The molded body and the laminate of the present disclosure can suppress surface damage other than scratches, for example, damage caused by collision of particles such as gravel.
Next, a method for producing the thermoplastic resin structure of the present disclosure will be described.
The method for producing the thermoplastic resin structure of the present disclosure is not particularly limited as long as it can provide a thermoplastic resin structure satisfying the above conditions (1) and (2). For example, the thermoplastic resin structure of the present disclosure can be obtained by: standing a mixture of raw material monomers and/or polymers and inorganic particles to enable the inorganic particles to settle to the lower surface, and then polymerizing; or can be obtained by the following method: a layer containing inorganic particles and a layer containing no inorganic particles were separately prepared and bonded.
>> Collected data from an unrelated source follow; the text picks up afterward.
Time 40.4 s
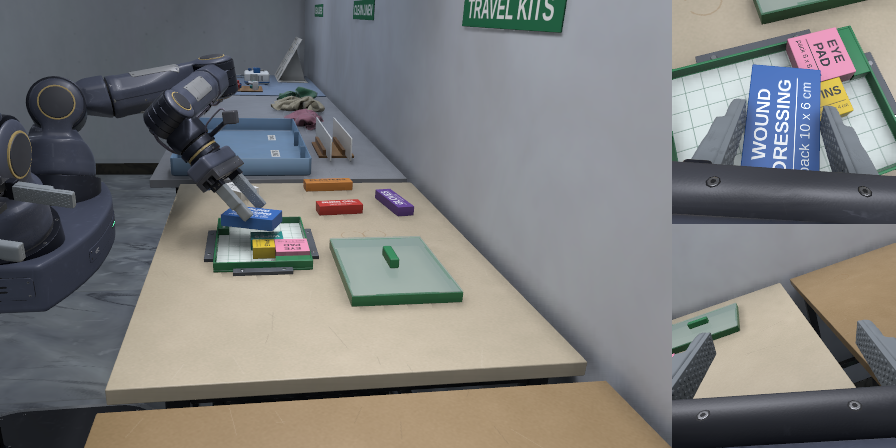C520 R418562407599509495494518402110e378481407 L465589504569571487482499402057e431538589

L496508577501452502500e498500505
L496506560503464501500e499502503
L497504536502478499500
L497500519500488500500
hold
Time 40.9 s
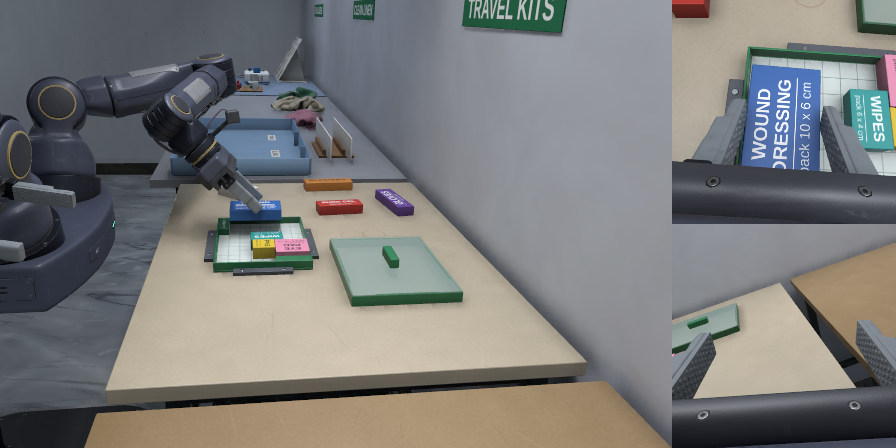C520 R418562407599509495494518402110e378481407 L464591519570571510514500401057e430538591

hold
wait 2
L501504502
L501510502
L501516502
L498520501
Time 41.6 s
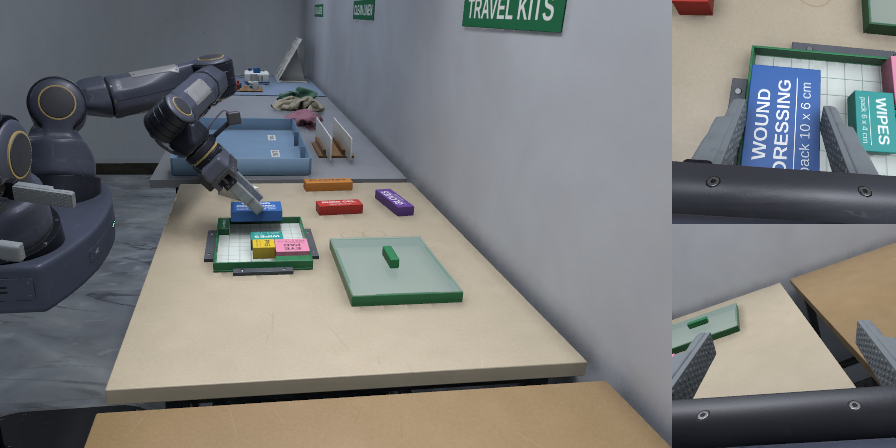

In a preferred embodiment, the thermoplastic resin structure of the present disclosure can be produced by: the mixture of the raw material monomer and/or polymer and the inorganic particles is left to stand to allow the inorganic particles to settle to the lower surface, and then polymerization is performed. In this embodiment, the thermoplastic resin structure of the present disclosure is preferably produced by a cast polymerization method.
More specifically, as shown in fig. 2, two support plates, typically a glass plate and a spacer, are prepared, and the spacer is sandwiched between the support plates facing each other at a predetermined distance, thereby forming a space (hereinafter, also referred to as "groove (セル)") into which the raw material is poured. The distance between the supporting plates can be suitably adjusted to obtain a structure of the resulting thickness. In one embodiment, the distance between the support plates may be preferably 0.3mm to 100mm, more preferably 0.5mm to 20mm, still more preferably 1mm to 10mm, and still more preferably 1mm to 5 mm.
A dispersion to be injected into the tank was separately prepared. The dispersion can be obtained by: the liquid monomer and/or polymer is mixed with the inorganic particles, degassed, and the inorganic particles are dispersed by ultrasonic waves or the like. The dispersion may contain other components such as a polymerization initiator.
The dispersion obtained in the above was poured into a tank, and was left to stand so that one support plate was positioned on the lower side in the vertical direction and the other support plate was positioned on the upper side in the vertical direction. The standing is performed under conditions that do not initiate polymerization of the monomer and/or polymer until the inorganic particles in the dispersion in the vicinity of the support plate settle to a desired density. In order to obtain a thermoplastic resin structure having excellent scratch resistance, it is preferable that the inorganic particles in the dispersion in the vicinity of the support plate be increased and the dispersion be allowed to stand until it reaches a stable state. When the production efficiency is prioritized, the time required for production is preferably short, and the dispersion can be left to stand for a shorter time than the time for the dispersion to reach a stable state. The viscosity and the standing time of the dispersion can be selected in order to achieve the desired density as described above.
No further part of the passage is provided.